Officials at Missouri’s state department of elementary and secondary education are among those that are paying close attention to how the issue will be resolved.

Using new flexibility in ESSA, the department had been counting on using 3 percent of the $35 million it gets in federal Title II funds to expand a program that differentiates supports for principals based on the stages they are in their careers. It surveyed district and school leaders extensively to develop the program. But now, with Title II in jeopardy, state education officials may have to seek additional funds from the legislature or businesses, said Paul Katnik, an assistant education commissioner in the office of educator quality.

“We did not have one superintendent say, ‘don’t do this,’ ” he said.

The system is already up and running, with about 700 principals signed up.

The feedback from the field is that “the principals are really benefitting from this,” Katnik said.

“So when we hear that there is a possibility that Title II-A will be reduced or eliminated—we would just hate to see that,” he said. “We think we have found a way to help principals, and that’s what we want to do.”

The impact of the program goes beyond individual principals, he said.
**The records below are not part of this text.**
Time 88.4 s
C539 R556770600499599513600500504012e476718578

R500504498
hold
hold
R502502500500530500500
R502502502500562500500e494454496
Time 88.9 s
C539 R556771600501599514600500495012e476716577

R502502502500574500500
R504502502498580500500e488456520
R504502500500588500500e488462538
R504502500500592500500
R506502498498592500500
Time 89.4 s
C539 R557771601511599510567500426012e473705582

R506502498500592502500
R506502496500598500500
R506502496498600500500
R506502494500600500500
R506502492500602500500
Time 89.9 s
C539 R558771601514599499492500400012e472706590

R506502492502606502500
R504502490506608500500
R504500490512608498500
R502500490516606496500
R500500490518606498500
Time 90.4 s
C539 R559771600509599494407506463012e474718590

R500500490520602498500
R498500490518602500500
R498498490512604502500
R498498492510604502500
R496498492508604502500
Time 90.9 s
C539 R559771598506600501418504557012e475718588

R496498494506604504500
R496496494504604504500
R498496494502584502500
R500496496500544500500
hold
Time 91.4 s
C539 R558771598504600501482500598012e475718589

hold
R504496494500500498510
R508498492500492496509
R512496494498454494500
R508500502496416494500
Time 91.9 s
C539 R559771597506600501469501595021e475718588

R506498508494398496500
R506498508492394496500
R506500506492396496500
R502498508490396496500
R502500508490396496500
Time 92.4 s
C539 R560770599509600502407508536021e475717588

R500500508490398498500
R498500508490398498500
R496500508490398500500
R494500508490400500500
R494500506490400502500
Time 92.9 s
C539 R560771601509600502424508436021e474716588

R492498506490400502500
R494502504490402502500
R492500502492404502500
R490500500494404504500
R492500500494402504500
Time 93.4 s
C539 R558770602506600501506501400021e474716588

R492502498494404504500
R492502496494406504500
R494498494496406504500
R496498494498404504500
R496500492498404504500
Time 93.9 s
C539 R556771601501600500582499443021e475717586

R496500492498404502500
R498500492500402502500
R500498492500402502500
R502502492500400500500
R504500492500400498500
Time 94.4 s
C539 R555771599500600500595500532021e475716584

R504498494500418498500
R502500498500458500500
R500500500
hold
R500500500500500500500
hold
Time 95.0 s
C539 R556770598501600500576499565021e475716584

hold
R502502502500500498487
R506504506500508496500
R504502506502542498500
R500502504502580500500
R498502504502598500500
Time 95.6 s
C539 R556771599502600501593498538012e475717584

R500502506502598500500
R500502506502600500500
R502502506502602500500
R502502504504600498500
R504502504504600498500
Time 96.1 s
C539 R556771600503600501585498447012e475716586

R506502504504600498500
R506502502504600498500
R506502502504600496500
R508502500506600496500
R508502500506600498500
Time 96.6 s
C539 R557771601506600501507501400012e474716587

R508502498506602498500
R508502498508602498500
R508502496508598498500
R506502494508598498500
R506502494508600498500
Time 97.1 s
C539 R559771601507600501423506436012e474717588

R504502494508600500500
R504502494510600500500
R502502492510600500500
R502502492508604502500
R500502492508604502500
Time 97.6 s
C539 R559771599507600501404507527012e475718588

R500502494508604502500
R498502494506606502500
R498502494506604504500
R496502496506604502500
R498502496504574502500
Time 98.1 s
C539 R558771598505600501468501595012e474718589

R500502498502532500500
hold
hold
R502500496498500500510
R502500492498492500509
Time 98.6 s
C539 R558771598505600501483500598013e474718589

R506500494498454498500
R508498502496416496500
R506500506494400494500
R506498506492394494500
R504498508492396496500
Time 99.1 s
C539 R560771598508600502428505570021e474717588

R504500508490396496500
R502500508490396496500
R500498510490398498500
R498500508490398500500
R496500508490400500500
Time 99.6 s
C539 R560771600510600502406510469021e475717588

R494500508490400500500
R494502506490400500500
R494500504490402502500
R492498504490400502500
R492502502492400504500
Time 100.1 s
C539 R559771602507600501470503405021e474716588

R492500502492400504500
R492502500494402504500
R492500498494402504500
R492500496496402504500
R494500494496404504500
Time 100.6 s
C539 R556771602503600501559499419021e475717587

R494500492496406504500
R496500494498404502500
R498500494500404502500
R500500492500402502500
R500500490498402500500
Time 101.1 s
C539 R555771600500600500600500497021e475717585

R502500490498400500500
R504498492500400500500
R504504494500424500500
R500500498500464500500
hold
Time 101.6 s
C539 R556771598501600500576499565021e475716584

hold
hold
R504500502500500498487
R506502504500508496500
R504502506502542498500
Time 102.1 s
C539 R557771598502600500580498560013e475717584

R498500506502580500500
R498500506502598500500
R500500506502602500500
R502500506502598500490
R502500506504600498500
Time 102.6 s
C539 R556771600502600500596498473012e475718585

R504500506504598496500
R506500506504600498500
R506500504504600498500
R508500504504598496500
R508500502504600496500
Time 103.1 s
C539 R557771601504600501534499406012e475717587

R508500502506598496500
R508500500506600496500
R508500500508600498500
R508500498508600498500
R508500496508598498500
Principals set the tone, climate, student-learning conditions, and culture in their schools. They are also among the reasons why teachers may stay or leave their jobs.

“The better we make principals, the more we touch on all of those different areas,” Katnik said. “If we manage to support [all the state’s] principals, the impact is on 900,000 students across the state. We are well on our way.”

A version of this news article first appeared in the District Dossier blog.